Simply the fact it's labeled similarly to strategic similarity doesn't really
mean anything. The fact
that we decide to label something doesn't give it a meaning. So that is called
the nominalist fallacy. If we claim that just because we decided to name this
strategic similarity it must be a measure of the similarity is not a valid
argument. So how do
we justify it? We talked about ROA in the last slide so that's simple.

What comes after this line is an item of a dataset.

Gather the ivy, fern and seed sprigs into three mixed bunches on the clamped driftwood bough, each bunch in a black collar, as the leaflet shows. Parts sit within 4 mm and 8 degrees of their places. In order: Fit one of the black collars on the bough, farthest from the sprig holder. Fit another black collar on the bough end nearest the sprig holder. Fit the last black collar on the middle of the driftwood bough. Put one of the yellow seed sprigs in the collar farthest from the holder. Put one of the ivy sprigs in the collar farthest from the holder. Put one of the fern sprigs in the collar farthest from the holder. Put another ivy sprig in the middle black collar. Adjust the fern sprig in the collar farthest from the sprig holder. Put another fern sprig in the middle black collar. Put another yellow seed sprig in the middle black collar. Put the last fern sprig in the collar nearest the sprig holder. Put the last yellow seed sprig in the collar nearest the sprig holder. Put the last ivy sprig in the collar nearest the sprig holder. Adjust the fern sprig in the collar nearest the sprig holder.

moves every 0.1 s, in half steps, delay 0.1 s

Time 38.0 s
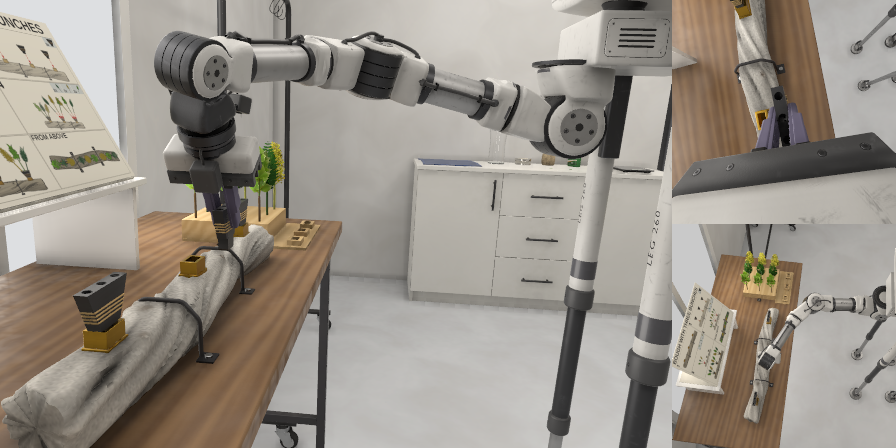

Strategic similarity their argument is basically that which asset categories
behold is one of the most important strategic decisions of commercial banks. So
that's the argument for why they take these different asset categories into
consideration. Then they claim that previous research has summarized these
different asset categories that they use for calculating deviation in a certain
way and they use the same approach and they use other study for justification. So the way
you argue for validity there are a couple of different ways. You have to first
explain the relevance of the variables or the data for your theory. In this
case, asset categories are relevant for banks and then the actual measurement
approach you either have to justified yourself or you can say that others have
used this approach and others have provided justification. If you do
that you must be careful that you actually check that the paper that your site
provides a justification because sometimes researchers use completely
unjustified measures and just the fact that something has been published with
the measurement approach doesn't make that measurement approach necessarily
valid. So you have to look at the actual validity of claims and validity
evidence in published studies when you decide which measurement approach to
use.